ZA KAMERĄ? PRZED KAMERĄ?
     
   

      Wszechstronność czy specjalizacja? Innymi słowy, czy filmowcy, głównie reżyserzy i aktorzy, powinni trzymać się jednej dziedziny, doskonalić swoje umiejętności, czy wręcz przeciwnie – ciągle poszukiwać, sprawdzać się w nowej roli, stawać po obu stronach kamery? Zwolennicy pierwszej opcji zapewne przywołają postać genialnego Charlie Chaplina – reżysera, scenarzysty, aktora i kompozytora w jednej osobie.
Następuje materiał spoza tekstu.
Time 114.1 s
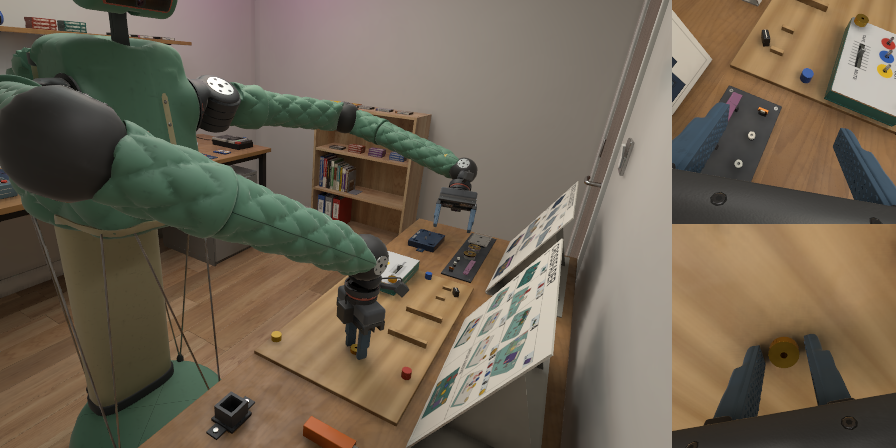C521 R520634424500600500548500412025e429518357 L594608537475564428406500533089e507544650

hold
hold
Alfred Hitchcock co prawda pojawiał się w każdym ze swoich filmów, ale trudno mówić tu chociażby o epizodzie, za to inny wielki reżyser, Orson Welles, w głównych rolach najbardziej lubił obsadzać siebie i z chęcią dubbingował kolegów, co złośliwi tłumaczyli uwielbieniem twórcy dla brzmienia własnego głosu. Woody Allen, Clint Eastwood, Robert Redford czy Mel Gibson stają po obu stronach kamery, również Roman Polański chętnie pojawia się w roli aktora, zarówno w filmach kolegów – w Zemście Wajdy czy Czystej formalności Tornatore – jak i własnych, by przywołać Nieustraszonych zabójców wampirów albo Lokatora.
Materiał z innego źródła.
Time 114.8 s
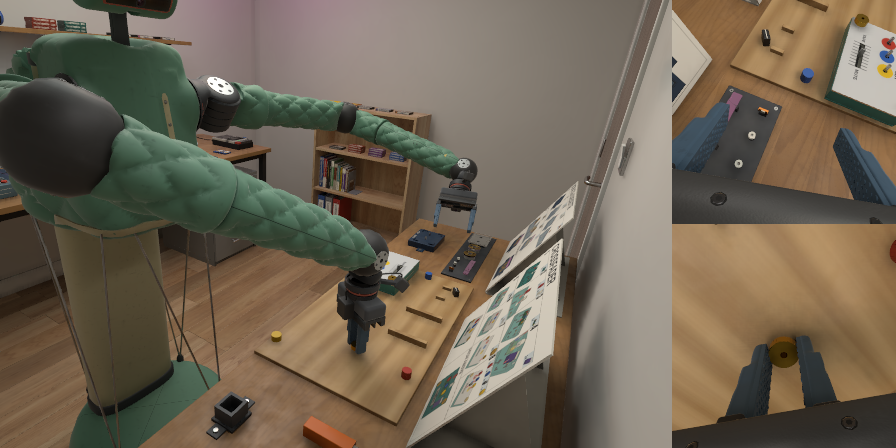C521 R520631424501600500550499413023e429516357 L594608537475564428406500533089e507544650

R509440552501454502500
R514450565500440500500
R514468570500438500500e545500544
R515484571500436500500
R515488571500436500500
      Grażyna Stachówna na wstępie swojego tekstu z majowego „Kina” (Stuhr – amator profesjonalista) potwierdza, że światowe kino zna wiele przypadków, kiedy aktor postanawia – z różnym efektem – spróbować sił po drugiej stronie kamery. Taka sytuacja – pisze autorka artykułu – nikogo nie dziwi, tymczasem na gruncie polskim zdarza się ona dosyć rzadko i jest traktowana jako coś niezwykłego. W historii powojennego kina Stachówna znalazła sześcioro aktorów-reżyserów. Chronologicznie listę tę otwiera, dziś kompletnie nieznany Jan Koecher, który w 1955 roku zrealizował Karierę – socrealistyczny film szpiegowski. Gustaw Holoubek wyreżyserował Mazepę, Bogusław Linda ma na koncie aż trzy filmy: Koniec, Seszele i Sezon na leszcza, dwa zrealizował do tej pory Marek Bukowski – Blok.pl i Sukces. Po reżyserskim debiucie jest już Krystyna Janda (Pestka) i Marek Kondrat (Prawo ojca). Przyczyna tego, iż lista jest dosyć krótka, tkwi – przypomina autorka – w obowiązującej w PRL (czyli nie tak dawno) wąskiej specjalizacji: dyplom wydziału reżyserii był przepustką do robienia filmów. Ponadto – jak sugeruje Stachówna – w Polsce pokutowało przeświadczenie, że aktor, czyli komediant, jest od robienia min, a nie kierowania ekipą. Autorka dodaje też, że żaden z wymienionych filmów nie okazał się dziełem wybitnym. Całkowicie się z tym zgadzam i nie żałuję, że owa lista nie jest dłuższa. Co więcej, obawiam się, że ilość nie przełożyłaby się na jakość, bo najpewniej powielony zostałby przykład Pestki: debiutująca reżyserka zaprosiła do współpracy grono przyjaciół aktorów i w efekcie jedyną ozdobą filmu są znane nazwiska, niestety, ich obecność poświadczają tylko napisy, bo o rolach, zwłaszcza dobrych, trudno tu mówić.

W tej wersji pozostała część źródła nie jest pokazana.